Acquired Coalition, a leading u.K.-based analytics firm in July 2012

Added large new clients, including several global and regional financial institutions, and Fortune 500 companies

Published a comprehensive report, ''Big Data - The Next Big Thing'' in association with NASSCOM

Received NASSCOM''s NExT award, for the second year in a row, for our talent management practices

Strengthened our position as a global analytical company by rebranding of Irevna and Pipal Research as CRISIL Global Research & Analytics

Business Environment

uncertainty in the global economic environment, driven by the European sovereign and debt crisis, and significant regulatory upheavals in the banking industry have affected the business environment.

The global banking industry remained in a phase of reduced profitability. Banks have undertaken massive restructuring of their operations, rationalising staff headcount, and winding down business segments. In particular, the investment banking industry witnessed low trading volumes and deal flows that impacted their business adversely. Regulatory changes, in addition, have forced banks to set up infrastructure to meet new requirements and reporting standards.

Though the corporate segment (manufacturing and non-financial services) turned in improved performance across the globe, this was largely driven by the proactive cost-cutting and cash conservation initiatives, and postponement of decisions on projects.

While the changes in the banking industry presented CRISIL GR&A with a challenging business environment, we believe that these structural changes in the global banking industry are positive for the GR&A business. These changes are compelling banks to restructure quickly and fully, and seek the support of high-end research and analytics firms like us. In the short term, however, the restructuring will marginally impact the performance of analytics companies. The new environment is also opening up newer opportunities - to provide solutions for meeting regulatory requirements and stress testing.

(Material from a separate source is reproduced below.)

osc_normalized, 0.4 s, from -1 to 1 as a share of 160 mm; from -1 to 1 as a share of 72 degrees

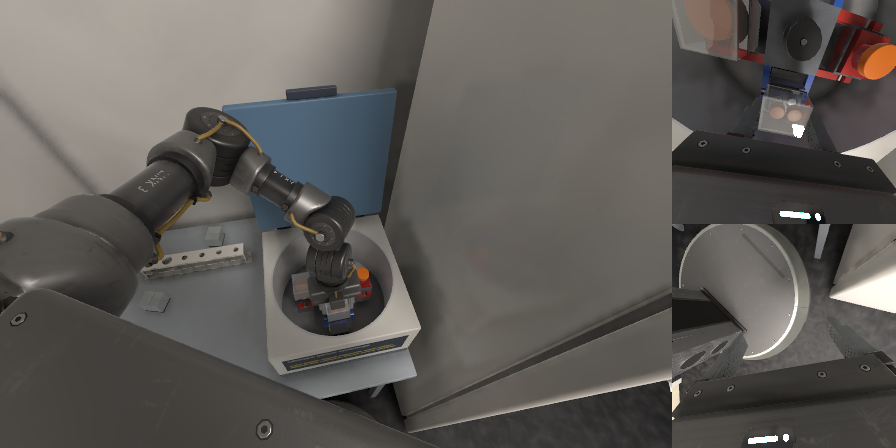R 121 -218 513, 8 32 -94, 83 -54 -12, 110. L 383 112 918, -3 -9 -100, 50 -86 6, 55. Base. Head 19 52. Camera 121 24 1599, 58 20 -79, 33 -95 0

We have significantly stepped up efforts to provide services and support to clients, in areas such as stress testing, validation of price models, and risk analytics, which are becoming very critical for the global banks.

The global business environment is expected to recover in 2013, backed by policy interventions in the developed economies. Regulatory and compliance requirements for banks and financial institutions in U.S.A. and Europe are also expected to drive demand for the services of research and analytics firms.

Operations

CRISIL acquired Coalition, a U.K.-based firm providing high-end analytics, mainly to leading global investment banks. This marks our entry into proprietary research outside India. Coalition complements our offerings to the financial institutions - while we offer research and analytics services in trading and risk management to banks, Coalition works with the same financial institutions'' top management and strategy teams.

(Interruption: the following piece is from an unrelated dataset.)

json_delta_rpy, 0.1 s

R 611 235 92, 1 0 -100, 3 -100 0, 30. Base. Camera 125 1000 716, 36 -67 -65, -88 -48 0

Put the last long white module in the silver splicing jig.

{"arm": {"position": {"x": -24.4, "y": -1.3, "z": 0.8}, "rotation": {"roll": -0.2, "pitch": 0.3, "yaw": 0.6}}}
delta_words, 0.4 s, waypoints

We have consolidated our leadership position in the research and analytics space, adding numerous new clients in 2012, including banks and Fortune 500 companies. Our high-end research has enabled clients to improve their rankings, increase research coverage, enter new markets, get better business insights, and deliver path-breaking research. Our regulatory and risk management practice has helped clients comply with regulations.

We won special recognition at the NASSCOM Exemplary Talent (NExT) Awards for the second year in a row in ''The Talent Magnets'' category, in recognition of our compelling and differentiated employee value proposition.

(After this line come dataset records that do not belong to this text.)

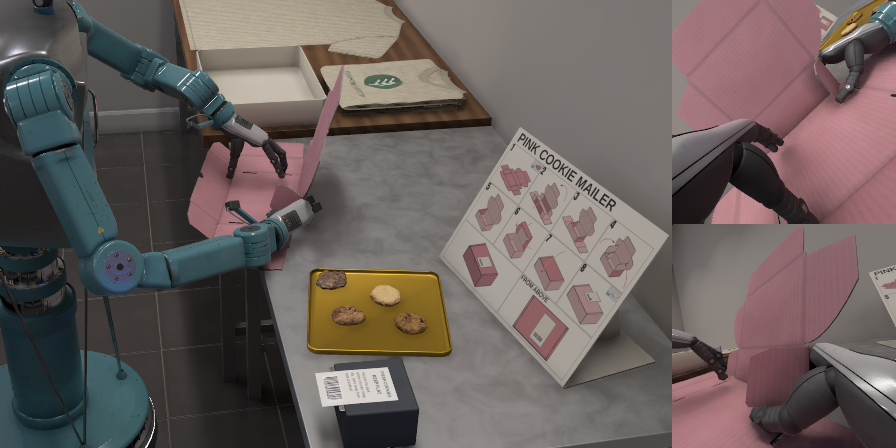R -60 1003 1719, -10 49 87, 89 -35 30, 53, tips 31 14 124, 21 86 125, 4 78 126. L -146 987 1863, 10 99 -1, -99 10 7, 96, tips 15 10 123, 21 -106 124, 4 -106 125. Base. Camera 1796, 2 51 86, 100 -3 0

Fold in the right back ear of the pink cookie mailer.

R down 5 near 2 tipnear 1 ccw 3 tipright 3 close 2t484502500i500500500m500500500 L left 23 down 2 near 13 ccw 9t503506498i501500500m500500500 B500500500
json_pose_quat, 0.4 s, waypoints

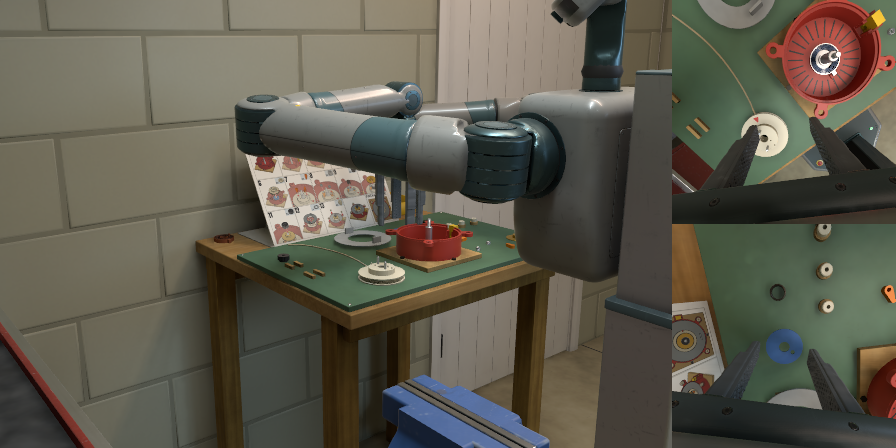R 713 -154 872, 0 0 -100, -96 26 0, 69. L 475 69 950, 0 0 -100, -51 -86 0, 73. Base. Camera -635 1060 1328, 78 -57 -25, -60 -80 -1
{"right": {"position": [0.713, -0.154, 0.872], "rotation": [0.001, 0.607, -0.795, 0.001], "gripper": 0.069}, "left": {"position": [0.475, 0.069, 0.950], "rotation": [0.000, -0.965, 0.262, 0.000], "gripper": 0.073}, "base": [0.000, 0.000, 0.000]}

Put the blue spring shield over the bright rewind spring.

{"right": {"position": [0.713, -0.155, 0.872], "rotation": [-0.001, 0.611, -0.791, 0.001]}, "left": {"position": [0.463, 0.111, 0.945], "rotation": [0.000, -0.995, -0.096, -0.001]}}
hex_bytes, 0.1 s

The rebranding of Irevna and Pipal Research to CRISIL GR&A has strengthened our position as a global analytics provider. The new positioning leverages on the strong CRISIL brand, and has received positive reception from stakeholders, including customers, employees and industry bodies.

Our franchise-building initiatives gained momentum during the year. We published ''Big Data - The Next Big Thing'', the most comprehensive study on the subject in India, jointly with NASSCOM. We actively participated in several global conferences and seminars, in addition to hosting roundtables in London and San Francisco that were attended by chief risk officers, risk practitioners and regulators.

Our global business model has continued to scale up well to support demand from clients. Our research centres in Hangzhou (China), and Buenos Aires (Argentina) and our quantitative research centres in Wroclaw (Poland) have grown significantly.

B.2. INDIA RESEARCH

Highlights

Commenced valuation of market-linked debentures (MLDs) for the first time in India and covered more than 10 issuers. These valuations are available on the CRISIL website Launched India''s first SME Fundamental Grading service for enterprises proposing to raise equity capital through SME exchanges

Released two special reports: covering 16 less- known sectors that are in a phase of strong growth and offer significant scope for lenders and investors; and on 68 SME clusters across 30 sectors

Prepared research reports on 1,442 companies listed and traded on the National Stock Exchange of India Limited (NSE); these reports are available to investors free-of-cost on the NSE website

Launched, together with Sri Lanka''s NDB Investment Bank, a group of four indices for Sri Lanka''s government securities market, to help investors benchmark investments and allocate assets better

Business Environment

The business environment remained challenging during the year with lower GDP growth and slowdown in investments. High inflation and interest rates, together with growing uncertainty, have proved to be a setback to the domestic capital markets. Volatility in the equity markets affected CRISIL Research''s Independent Equity Research (IER) and Initial Public Offering (IPO) grading businesses. In Customised Research, however, the flow of mandates has been positive, with corporates valuing our independent research inputs highly. The outlook for the business will be guided by the successful implementation of key domestic reforms. India''s adverse economic and political environment, the deepening Eurozone crisis, and slowdown in the u.S. remain key risks.

Operations

CRISIL Research continued to build on its powerful value proposition - of timely and relevant research. The revamped subscription-based web platform (www. crisilresearch.com) provides near-real-time access to research, and continues to attract growing usage by clients.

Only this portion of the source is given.